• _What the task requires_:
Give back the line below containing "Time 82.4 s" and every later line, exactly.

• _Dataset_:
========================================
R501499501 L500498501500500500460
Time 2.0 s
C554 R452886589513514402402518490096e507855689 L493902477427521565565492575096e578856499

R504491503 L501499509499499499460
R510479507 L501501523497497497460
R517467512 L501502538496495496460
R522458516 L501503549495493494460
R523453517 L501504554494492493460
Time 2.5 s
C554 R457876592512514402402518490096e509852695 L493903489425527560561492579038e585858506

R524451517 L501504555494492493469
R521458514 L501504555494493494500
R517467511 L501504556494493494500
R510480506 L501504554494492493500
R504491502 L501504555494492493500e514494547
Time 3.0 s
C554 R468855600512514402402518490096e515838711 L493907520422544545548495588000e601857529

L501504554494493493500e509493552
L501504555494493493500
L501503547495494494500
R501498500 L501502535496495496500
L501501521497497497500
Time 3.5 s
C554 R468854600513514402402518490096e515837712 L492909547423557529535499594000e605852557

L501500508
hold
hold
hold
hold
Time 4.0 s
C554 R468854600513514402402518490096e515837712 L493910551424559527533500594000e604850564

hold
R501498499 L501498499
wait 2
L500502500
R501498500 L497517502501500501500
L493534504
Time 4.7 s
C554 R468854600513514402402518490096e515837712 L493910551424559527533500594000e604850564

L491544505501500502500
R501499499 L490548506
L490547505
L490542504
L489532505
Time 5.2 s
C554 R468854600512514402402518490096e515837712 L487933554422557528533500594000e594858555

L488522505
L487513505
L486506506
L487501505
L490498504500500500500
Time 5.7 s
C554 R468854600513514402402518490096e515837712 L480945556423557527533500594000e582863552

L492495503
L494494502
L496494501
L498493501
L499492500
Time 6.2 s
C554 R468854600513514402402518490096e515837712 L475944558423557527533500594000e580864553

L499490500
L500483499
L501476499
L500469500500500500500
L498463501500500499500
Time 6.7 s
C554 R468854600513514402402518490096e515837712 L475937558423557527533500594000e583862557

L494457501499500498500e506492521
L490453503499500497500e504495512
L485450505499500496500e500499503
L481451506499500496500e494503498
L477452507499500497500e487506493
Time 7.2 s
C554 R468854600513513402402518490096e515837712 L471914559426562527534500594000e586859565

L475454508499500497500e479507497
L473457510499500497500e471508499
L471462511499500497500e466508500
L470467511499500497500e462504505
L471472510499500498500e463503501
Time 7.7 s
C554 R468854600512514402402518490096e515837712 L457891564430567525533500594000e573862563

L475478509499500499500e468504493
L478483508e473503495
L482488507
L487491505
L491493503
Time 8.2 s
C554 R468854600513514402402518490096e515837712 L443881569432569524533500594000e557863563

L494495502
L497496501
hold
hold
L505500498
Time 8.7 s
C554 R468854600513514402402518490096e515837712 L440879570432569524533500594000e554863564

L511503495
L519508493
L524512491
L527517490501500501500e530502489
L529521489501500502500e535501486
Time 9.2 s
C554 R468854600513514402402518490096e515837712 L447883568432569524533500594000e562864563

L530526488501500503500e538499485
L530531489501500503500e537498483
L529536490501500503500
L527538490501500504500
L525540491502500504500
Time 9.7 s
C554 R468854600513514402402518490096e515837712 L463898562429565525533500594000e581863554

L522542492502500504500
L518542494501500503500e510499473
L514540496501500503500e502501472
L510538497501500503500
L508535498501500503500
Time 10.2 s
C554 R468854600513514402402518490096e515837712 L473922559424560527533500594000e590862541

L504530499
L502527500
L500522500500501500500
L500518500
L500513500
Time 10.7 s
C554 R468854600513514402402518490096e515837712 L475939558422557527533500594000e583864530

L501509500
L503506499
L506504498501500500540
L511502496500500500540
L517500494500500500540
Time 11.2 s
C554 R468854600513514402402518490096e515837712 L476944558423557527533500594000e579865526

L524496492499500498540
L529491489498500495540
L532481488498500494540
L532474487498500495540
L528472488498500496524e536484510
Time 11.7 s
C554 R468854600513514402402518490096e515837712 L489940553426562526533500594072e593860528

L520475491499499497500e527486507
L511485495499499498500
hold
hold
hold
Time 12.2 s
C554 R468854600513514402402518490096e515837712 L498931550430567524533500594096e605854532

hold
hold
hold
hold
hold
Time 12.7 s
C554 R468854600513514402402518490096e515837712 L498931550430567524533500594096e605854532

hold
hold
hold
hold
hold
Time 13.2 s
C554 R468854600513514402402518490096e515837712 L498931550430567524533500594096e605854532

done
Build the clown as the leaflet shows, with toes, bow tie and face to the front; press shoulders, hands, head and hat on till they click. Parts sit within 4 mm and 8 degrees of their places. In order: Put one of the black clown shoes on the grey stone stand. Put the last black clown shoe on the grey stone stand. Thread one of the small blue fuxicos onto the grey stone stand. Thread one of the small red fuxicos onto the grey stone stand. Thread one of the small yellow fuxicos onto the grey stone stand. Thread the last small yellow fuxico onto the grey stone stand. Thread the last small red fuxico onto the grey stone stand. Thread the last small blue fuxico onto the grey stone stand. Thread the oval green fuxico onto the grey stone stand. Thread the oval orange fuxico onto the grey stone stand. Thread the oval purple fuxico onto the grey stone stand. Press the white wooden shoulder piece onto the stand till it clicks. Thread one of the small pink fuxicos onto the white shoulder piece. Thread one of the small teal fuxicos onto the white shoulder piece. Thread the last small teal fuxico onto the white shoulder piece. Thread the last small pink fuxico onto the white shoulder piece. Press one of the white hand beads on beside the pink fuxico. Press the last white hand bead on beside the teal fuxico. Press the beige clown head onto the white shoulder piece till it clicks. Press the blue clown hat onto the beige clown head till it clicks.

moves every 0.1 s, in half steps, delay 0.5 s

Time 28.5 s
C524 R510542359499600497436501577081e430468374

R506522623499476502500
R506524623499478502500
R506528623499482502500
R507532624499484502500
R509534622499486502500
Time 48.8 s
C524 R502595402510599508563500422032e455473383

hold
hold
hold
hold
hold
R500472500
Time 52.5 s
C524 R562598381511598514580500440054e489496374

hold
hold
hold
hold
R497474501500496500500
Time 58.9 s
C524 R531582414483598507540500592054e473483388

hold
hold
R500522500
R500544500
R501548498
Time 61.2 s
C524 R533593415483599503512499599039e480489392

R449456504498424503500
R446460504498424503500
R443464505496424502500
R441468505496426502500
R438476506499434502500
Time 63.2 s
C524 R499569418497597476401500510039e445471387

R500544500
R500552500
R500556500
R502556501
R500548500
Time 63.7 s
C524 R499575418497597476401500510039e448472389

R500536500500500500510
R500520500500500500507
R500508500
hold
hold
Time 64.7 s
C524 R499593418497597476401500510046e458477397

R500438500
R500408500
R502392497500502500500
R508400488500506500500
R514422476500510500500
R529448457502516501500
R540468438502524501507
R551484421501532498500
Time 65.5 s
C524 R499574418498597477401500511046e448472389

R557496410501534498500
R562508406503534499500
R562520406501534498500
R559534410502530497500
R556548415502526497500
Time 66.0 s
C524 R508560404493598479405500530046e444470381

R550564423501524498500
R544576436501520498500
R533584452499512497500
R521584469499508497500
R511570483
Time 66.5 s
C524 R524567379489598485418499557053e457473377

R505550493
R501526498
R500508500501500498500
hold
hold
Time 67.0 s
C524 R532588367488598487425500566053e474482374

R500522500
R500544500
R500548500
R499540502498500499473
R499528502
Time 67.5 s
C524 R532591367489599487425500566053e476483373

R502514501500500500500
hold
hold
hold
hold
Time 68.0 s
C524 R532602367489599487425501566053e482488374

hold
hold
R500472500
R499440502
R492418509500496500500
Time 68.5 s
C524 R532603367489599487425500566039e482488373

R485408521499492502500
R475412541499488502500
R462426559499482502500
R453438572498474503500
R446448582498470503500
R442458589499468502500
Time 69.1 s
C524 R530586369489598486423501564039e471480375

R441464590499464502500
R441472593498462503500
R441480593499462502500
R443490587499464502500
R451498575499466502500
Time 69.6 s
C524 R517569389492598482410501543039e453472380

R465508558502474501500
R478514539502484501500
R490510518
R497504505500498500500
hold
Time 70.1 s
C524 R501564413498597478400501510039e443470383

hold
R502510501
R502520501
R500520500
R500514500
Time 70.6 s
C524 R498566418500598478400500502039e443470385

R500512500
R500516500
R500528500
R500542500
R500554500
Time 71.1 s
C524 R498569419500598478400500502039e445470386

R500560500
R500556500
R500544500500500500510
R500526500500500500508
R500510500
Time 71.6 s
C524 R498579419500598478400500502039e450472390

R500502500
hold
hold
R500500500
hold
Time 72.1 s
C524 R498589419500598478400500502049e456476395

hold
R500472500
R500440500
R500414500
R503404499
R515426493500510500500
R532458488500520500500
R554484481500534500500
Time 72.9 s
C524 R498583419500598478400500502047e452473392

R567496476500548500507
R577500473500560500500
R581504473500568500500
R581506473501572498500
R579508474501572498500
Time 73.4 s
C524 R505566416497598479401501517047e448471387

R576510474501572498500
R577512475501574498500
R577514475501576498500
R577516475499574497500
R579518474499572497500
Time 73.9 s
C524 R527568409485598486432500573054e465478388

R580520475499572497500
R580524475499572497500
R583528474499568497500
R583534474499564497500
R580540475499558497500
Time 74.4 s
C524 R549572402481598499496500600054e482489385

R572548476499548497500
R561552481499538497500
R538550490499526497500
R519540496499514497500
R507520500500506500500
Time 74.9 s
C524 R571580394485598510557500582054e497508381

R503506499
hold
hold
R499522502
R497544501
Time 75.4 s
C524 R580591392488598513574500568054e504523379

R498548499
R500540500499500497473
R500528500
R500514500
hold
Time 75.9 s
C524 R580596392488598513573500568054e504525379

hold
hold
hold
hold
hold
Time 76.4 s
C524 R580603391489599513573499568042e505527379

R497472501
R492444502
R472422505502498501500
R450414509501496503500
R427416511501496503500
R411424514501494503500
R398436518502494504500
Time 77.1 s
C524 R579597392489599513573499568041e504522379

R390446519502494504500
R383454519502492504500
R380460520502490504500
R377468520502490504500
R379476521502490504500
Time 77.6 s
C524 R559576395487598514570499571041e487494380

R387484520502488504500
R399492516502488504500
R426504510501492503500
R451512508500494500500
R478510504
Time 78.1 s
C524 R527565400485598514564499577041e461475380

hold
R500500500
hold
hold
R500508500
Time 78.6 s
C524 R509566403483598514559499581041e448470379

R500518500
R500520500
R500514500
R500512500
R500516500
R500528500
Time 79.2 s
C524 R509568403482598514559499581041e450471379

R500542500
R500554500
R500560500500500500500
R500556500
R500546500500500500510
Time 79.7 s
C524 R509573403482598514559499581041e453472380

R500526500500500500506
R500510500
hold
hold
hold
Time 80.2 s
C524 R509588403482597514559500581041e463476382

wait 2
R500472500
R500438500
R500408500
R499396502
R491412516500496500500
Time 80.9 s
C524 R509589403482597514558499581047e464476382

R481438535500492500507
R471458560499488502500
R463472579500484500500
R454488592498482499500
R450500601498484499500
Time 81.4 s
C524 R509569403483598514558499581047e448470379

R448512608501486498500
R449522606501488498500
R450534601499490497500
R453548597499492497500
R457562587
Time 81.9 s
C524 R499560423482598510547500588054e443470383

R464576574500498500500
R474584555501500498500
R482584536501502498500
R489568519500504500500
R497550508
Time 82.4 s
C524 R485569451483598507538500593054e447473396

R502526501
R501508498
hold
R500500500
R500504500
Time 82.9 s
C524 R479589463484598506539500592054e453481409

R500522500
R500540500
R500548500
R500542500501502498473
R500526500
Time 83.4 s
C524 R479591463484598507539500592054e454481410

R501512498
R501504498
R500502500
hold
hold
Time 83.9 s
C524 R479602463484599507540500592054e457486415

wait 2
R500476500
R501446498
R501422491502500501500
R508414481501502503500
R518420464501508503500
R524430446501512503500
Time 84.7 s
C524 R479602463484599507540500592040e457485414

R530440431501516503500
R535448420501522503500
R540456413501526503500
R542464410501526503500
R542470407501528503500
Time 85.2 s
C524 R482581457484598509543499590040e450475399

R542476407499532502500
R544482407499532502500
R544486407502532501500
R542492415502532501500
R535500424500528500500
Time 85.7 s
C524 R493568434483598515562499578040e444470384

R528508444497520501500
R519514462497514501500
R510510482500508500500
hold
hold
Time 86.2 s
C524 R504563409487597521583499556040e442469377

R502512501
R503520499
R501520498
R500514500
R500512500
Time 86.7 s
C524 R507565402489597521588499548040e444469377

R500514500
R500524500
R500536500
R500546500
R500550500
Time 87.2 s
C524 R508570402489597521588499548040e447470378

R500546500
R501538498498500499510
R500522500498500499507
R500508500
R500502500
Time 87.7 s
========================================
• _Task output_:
Time 82.4 s
C524 R485569451483598507538500593054e447473396

R502526501
R501508498
hold
R500500500
R500504500
Time 82.9 s
C524 R479589463484598506539500592054e453481409

R500522500
R500540500
R500548500
R500542500501502498473
R500526500
Time 83.4 s
C524 R479591463484598507539500592054e454481410

R501512498
R501504498
R500502500
hold
hold
Time 83.9 s
C524 R479602463484599507540500592054e457486415

wait 2
R500476500
R501446498
R501422491502500501500
R508414481501502503500
R518420464501508503500
R524430446501512503500
Time 84.7 s
C524 R479602463484599507540500592040e457485414

R530440431501516503500
R535448420501522503500
R540456413501526503500
R542464410501526503500
R542470407501528503500
Time 85.2 s
C524 R482581457484598509543499590040e450475399

R542476407499532502500
R544482407499532502500
R544486407502532501500
R542492415502532501500
R535500424500528500500
Time 85.7 s
C524 R493568434483598515562499578040e444470384

R528508444497520501500
R519514462497514501500
R510510482500508500500
hold
hold
Time 86.2 s
C524 R504563409487597521583499556040e442469377

R502512501
R503520499
R501520498
R500514500
R500512500
Time 86.7 s
C524 R507565402489597521588499548040e444469377

R500514500
R500524500
R500536500
R500546500
R500550500
Time 87.2 s
C524 R508570402489597521588499548040e447470378

R500546500
R501538498498500499510
R500522500498500499507
R500508500
R500502500
Time 87.7 s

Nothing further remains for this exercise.